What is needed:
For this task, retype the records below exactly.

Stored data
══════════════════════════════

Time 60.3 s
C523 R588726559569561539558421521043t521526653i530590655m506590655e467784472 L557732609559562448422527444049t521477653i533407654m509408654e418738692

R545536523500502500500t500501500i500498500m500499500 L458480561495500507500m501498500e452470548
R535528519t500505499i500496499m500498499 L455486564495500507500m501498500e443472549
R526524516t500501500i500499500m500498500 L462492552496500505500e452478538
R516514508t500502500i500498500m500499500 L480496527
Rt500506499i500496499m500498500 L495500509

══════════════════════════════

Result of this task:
Time 60.3 s
C523 R588726559569561539558421521043t521526653i530590655m506590655e467784472 L557732609559562448422527444049t521477653i533407654m509408654e418738692

R545536523500502500500t500501500i500498500m500499500 L458480561495500507500m501498500e452470548
R535528519t500505499i500496499m500498499 L455486564495500507500m501498500e443472549
R526524516t500501500i500499500m500498500 L462492552496500505500e452478538
R516514508t500502500i500498500m500499500 L480496527
Rt500506499i500496499m500498500 L495500509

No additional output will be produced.